A noção que ainda a maioria do mundo ocidental possui sobre a vida e a morte, que são dois factores ou factos inultrapassáveis, é como se fosse um tabu indesvendável, amedrontador e inteiramente inconveniente de se pensar ou dialogar sobre. Ao contrário, o discernimento ainda para muitos indivíduos julgado de revolucionário na Filosofia Budista sobre esta tão premente temática, é que, a veracidade da vida e da morte se encontra na mente humana, e em nenhum outro qualquer sítio. Portanto, para o verdadeiro budista a mente humana é divulgada como a base genérica da própria experiência, isto é, a criadora da chamada felicidade e do sofrimento do próprio ser pensante… Por outras palavras, os indivíduos que pensam na vida e na morte como, respectivamente, começo e fim da existência, são os inventores que chamam a materialidade corpórea de vida - e a não-existência física de morte ou falecimento.

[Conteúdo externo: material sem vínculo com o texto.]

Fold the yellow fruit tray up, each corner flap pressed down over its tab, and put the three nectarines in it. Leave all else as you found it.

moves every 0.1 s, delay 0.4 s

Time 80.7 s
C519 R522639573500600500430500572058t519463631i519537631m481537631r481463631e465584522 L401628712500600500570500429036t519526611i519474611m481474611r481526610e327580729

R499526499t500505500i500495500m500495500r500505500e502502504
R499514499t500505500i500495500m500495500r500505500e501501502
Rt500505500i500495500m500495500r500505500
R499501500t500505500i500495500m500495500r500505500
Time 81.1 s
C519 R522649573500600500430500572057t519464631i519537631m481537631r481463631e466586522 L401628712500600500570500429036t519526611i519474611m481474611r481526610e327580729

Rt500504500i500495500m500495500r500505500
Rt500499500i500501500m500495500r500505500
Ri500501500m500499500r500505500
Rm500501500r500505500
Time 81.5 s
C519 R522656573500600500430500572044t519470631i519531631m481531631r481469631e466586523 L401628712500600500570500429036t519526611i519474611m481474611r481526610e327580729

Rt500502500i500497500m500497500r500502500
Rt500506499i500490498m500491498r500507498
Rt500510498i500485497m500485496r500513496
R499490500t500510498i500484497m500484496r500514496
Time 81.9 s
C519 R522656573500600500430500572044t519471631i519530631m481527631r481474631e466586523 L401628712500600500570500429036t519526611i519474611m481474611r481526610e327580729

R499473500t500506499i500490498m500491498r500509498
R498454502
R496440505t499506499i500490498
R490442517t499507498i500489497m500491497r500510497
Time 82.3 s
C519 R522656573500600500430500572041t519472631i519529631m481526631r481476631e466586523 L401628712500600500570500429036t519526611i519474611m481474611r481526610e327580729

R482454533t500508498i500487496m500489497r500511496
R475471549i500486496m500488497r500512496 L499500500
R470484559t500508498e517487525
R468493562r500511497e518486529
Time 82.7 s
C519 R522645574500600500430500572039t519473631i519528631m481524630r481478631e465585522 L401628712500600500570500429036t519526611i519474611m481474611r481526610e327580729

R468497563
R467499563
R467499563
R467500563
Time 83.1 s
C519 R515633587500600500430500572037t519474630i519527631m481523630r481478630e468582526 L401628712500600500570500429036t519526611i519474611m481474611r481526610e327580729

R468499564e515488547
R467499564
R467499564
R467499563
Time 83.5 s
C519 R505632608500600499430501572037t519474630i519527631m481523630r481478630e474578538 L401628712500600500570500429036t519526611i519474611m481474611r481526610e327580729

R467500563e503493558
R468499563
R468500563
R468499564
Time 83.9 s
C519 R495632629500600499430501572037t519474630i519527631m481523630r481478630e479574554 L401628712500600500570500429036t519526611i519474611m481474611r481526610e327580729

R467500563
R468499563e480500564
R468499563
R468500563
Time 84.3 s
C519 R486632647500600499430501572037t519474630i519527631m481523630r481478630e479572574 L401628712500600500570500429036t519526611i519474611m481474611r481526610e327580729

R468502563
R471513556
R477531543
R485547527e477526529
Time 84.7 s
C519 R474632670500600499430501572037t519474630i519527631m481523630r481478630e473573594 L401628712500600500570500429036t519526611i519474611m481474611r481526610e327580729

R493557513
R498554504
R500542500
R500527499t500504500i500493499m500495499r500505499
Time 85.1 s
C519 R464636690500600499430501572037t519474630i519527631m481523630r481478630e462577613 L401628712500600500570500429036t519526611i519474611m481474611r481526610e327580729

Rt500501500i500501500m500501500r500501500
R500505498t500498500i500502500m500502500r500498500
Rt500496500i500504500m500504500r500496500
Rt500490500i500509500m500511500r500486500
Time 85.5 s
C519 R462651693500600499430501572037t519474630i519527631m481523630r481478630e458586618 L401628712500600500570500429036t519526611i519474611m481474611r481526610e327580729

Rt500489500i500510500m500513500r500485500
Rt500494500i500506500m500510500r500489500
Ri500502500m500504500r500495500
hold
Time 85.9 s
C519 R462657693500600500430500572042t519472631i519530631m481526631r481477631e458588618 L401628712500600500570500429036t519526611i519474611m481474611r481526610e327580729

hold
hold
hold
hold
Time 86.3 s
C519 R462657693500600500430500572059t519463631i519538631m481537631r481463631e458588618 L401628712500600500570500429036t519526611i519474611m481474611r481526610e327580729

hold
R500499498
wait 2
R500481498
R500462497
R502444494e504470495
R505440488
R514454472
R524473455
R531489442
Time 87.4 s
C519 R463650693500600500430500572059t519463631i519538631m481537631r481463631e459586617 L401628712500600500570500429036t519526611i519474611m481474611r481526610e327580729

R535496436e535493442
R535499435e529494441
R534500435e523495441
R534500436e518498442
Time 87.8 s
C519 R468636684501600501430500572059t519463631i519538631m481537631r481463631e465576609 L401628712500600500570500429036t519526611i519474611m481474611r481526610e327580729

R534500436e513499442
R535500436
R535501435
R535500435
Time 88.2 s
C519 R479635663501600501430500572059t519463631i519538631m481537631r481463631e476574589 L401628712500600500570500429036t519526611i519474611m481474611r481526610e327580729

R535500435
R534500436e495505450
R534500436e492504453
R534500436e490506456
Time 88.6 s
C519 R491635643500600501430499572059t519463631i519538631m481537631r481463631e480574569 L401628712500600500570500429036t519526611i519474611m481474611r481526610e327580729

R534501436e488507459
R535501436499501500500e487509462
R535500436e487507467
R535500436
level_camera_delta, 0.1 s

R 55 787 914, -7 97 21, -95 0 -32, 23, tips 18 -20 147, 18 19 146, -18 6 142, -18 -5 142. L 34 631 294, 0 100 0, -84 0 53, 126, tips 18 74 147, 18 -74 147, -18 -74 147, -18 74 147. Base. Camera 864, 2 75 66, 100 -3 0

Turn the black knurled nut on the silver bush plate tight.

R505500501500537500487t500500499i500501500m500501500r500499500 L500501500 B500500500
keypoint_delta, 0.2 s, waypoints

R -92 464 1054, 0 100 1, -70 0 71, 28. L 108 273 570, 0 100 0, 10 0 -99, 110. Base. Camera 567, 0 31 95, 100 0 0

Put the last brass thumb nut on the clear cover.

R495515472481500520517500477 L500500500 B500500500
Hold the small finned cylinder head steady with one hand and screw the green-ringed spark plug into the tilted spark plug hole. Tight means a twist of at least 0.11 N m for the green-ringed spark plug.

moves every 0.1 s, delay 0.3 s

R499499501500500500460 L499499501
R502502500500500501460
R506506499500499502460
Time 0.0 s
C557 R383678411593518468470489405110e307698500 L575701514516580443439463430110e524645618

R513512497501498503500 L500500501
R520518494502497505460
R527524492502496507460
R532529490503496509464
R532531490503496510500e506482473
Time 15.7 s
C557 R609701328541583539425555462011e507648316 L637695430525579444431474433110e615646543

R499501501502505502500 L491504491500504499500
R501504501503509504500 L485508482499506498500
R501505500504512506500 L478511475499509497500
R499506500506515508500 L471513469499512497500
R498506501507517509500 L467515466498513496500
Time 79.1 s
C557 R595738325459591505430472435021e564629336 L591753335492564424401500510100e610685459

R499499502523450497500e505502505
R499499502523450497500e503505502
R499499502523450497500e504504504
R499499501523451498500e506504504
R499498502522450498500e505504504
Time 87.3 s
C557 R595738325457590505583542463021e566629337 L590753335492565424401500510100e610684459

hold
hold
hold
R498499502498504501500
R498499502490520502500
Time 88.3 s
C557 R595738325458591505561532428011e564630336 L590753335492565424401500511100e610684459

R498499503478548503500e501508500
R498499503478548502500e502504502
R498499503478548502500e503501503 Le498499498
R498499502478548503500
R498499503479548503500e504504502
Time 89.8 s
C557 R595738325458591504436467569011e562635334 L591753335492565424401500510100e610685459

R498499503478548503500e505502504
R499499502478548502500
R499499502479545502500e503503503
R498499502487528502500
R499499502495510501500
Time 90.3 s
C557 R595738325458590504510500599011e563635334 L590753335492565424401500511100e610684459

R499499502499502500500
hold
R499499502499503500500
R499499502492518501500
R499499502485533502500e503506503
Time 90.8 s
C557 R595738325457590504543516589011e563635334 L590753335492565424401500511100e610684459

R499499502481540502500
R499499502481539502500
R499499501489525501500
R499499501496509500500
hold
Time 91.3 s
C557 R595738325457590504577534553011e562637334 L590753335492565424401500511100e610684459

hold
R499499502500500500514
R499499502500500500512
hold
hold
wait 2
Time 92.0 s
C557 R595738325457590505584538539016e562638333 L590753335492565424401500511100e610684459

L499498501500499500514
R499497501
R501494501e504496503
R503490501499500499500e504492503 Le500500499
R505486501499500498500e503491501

Todavia, e apesar do trecho acima ser aparentemente aflitivo para algumas pessoas, podemos enunciar, e isso de acordo com muitos estudos sobre a matéria feitos ao longo de três décadas, que existem muitas carizes para a mente humana sobre esta (sombreada e soturna, para muita gente) temática; porém, dois aspectos terão maior realce para tudo aquilo que queremos aqui expor. O primeiro aspecto, é aquilo que a língua tibetana chama de “SEM” que, corresponde, precisamente à mente humana comum. Essa tal que o meu Mestre-Raiz, Sua Santidade, o Venerável Lama Dilgo Khientse Rinpoche há muitos anos atrás definiu como: “ Aquilo que possui consciência discriminadora, que possui um sentido de dualidade constante, e que, “agarra” ou “rejeita”, posses externas e, por isso mesmo, sendo a mente humana fundamentalmente ilusória e contraditória, até mesmo naquilo que assemelha ou associa a “outra mente” ou a qualquer “outra coisa”, abrangendo sempre diferentemente tudo o quanto a rodeia…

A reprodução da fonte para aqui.